The yarn joining device 3 comprises a cart main body 3a running on a rail provided on the casing of the main body of the spinning machine 1, a yarn joining section (knotter or jet splicer) 32 provided in the cart main body 3a, a suction pipe 33 provided in the cart main body 3a for free rising and lying (for pivoting), for sucking and guiding a yarn end ejected from the spinning device S to the yarn joining section 32, and a suction mouth 35 provided in the cart main body 3a for free rising and lying, for sucking a yarn end from a winding package 34 rotatably supported in the winding device W and guiding the yarn end to the yarn joining section 32.
Next, the operation of the present invention will be described.
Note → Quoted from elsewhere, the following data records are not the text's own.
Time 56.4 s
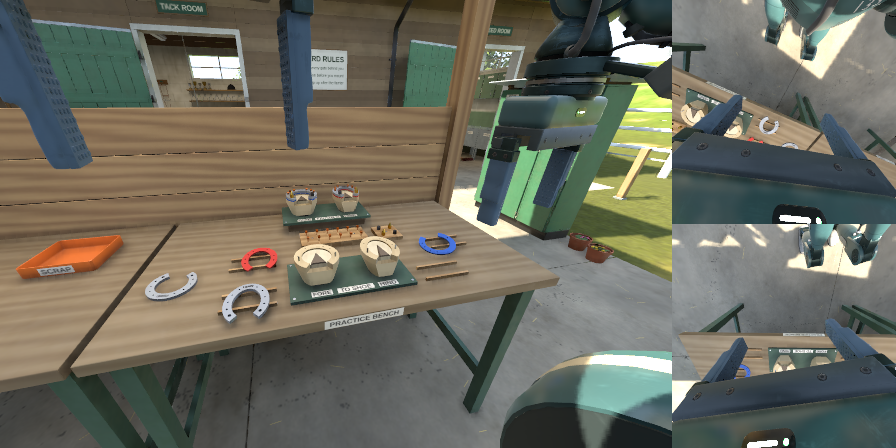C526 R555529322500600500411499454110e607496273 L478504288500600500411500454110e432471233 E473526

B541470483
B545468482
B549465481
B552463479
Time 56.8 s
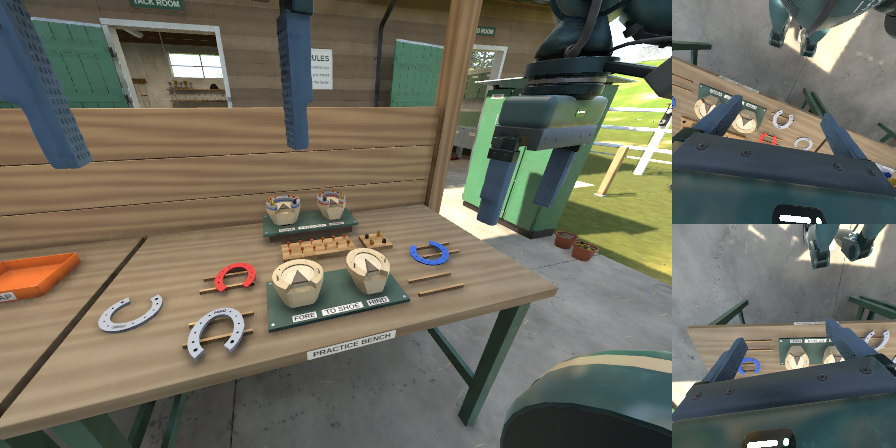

The spinning machine 1 incorporates a control device (not shown in the drawings) for comprehensively controlling the operation of each section, which will be described below.
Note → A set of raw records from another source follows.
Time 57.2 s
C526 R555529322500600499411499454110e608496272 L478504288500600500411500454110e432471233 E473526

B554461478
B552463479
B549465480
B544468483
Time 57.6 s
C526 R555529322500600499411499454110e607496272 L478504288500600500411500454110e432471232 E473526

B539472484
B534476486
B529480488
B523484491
To carry out joining in order to initially start the spinning machine 1 or due to yarn breakage, the yarn joining device 3 is run to the spinning unit 2 requiring joining.
A sliver 8 is drawn by the draft device D, and the fiber bundle 6 thus obtained is delivered to the spinning device S. The fiber bundle 6 delivered to the spinning device S is passed through the guide hole 16 in the needle holder 18.
At this point, inside the spinning device S, both the spinning nozzles 14 and the yarn picking-up nozzles 29 are injecting compressed air.
Since the spinning nozzles 14 are inclined toward a downstream side of the fiber bundle 6 transfer direction and compressed air injected from the spinning nozzles 14 flows in the fiber bundle 6 transfer direction while being whirled, the fiber bundle 6 passed through the guide hole 16 in the needle holder 18 is transferred to a neighborhood of the opening 22 in the hollow guide shaft 15 by means of whirling air currents while being lightly false-twisted thereby.
In addition, compressed air injected from the yarn picking-up nozzles 29 flows along an inner peripheral surface of the spun-yarn passage 23 formed in the hollow guide shaft 15, thereby forming whirling currents.
Since the spun-yarn passage 23 is formed to fan out toward the spun yarn Y ejection side, compressed air injected into the spun-yarn passage 23 via the yarn picking-up nozzles 29 flows toward the spun yarn Y ejection side, and the small-diameter introduction section 24 is subjected to a negative pressure. Thus, air currents flowing in a suction direction (toward an interior of the hollow guide shaft 15) are generated at the opening 22 formed at the tip of the hollow guide shaft 15. Accordingly, the fiber bundle 6 can be continuously withdrawn into the spun-yarn passage 23.
The false-twisted fiber bundle 6 transferred to the neighborhood of the opening 22 of the hollow guide shaft 15 is sucked into the spun-yarn passage 23 inside the opening 22 by means of a suction flow from the opening 22.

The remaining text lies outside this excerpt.